Humans are much more dynamic than these LLMs, especially because companies need their LLMs to be as uncontroversial as possible.
It’s like a corporate memo as an AI
It has the classic 3 section style. Intro, response, conclusion.
It starts by acknowledging the situation. Then it moves on to the suggestion/response. Then finally it gives a short conclusion.
the “This is photoshopped, i can tell by the pixels” has now become “This is LLM, I can tell by the sections”
And don’t forget balanced. However, consider, it’s also…
You see all over the place in Amazon reviews too. You basically can’t trust the reviews anymore.
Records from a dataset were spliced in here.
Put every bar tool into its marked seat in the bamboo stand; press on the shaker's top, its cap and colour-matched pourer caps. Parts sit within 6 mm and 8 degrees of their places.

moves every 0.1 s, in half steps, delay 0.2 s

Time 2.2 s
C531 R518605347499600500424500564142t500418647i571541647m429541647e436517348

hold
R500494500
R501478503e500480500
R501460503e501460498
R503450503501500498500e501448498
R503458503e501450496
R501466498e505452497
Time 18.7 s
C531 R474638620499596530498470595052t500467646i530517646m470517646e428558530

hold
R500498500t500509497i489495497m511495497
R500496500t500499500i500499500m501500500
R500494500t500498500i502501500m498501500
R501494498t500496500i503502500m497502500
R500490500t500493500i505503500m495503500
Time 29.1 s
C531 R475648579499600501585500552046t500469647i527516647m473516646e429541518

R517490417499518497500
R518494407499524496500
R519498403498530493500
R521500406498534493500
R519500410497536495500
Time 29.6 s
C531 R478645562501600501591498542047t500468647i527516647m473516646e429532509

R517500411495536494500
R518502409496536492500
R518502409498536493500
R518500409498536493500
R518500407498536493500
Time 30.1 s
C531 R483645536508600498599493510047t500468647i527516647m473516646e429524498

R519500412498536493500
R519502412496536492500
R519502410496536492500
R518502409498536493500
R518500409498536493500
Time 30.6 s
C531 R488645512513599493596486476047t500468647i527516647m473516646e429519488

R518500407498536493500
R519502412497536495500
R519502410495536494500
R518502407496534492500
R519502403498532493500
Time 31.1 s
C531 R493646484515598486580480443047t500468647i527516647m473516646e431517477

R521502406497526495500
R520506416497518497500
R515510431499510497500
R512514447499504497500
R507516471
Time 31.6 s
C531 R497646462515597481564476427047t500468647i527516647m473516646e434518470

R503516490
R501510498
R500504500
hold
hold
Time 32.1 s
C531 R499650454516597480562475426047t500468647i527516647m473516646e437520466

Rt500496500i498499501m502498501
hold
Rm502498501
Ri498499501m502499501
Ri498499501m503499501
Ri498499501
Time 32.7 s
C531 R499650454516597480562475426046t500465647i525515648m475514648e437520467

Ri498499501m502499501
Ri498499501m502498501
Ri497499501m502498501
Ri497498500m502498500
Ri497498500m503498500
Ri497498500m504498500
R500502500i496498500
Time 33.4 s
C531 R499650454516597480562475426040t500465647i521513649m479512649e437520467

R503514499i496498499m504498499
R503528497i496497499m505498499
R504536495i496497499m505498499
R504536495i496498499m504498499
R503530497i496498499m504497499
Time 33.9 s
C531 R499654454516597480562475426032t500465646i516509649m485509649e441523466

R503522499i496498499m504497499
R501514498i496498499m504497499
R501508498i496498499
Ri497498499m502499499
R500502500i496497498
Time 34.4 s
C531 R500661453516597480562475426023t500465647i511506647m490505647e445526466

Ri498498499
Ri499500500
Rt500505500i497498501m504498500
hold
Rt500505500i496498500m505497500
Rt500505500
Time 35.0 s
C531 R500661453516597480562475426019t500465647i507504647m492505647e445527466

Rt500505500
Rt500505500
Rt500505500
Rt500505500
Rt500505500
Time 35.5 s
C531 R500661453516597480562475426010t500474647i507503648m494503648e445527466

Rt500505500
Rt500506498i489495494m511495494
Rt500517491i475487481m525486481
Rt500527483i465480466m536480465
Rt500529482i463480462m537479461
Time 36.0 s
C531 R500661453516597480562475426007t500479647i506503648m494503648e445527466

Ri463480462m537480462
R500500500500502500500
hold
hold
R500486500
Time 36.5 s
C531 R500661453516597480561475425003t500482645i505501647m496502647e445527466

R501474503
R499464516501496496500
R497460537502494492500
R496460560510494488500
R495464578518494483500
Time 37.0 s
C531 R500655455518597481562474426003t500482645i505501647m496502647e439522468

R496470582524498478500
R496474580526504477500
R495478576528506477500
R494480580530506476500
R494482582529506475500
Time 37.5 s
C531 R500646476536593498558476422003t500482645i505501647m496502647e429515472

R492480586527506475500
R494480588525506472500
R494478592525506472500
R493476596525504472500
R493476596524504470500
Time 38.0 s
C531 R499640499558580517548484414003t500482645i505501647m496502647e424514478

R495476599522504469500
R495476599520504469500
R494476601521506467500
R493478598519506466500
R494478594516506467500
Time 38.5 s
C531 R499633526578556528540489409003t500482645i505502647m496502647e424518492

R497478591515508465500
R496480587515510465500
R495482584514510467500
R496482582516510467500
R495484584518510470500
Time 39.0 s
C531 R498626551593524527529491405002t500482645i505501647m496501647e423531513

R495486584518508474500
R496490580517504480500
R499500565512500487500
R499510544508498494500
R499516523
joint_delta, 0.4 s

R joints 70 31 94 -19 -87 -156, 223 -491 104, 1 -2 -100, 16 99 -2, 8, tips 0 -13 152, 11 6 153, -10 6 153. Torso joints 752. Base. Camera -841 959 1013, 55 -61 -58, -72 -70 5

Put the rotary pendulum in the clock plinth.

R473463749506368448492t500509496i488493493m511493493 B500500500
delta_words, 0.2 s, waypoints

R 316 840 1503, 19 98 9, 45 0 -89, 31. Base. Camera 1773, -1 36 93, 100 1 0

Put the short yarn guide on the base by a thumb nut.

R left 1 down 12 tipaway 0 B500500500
Yes! I talked a bit to ChatGPT about my mental health to see if it would help (sometimes I just want to scream into a void that I’m stressed, and having the void talk back sounded amazing. But it never helps).
It always responds exactly like this, with exactly the same expressions. I’m kind of sad for the other user now.
Perhaps you’re noticing the lack of deixis?
Without going too technical, deixis is to refer to something in relation to the current situation. For example, when you say “Kinda cool though, I feel like I’m becoming able to spot these.”, that “these” is discourse deixis - you’re referring to something else (bots) within your discourse based on its relative position to when you wrote that “these”.
We humans do this all the bloody time. LLMs though almost never do it - and Ophelia_SK doesn’t, that’s why for example it repeats “debt” and “job” like a broken record.
EDIT: there’s also the extremely linear argumentation structure. Human text is way messier.
Plus it explains like the reader is kinda dumb
Oooh, I think you’re onto something here. That’s definitely part of it.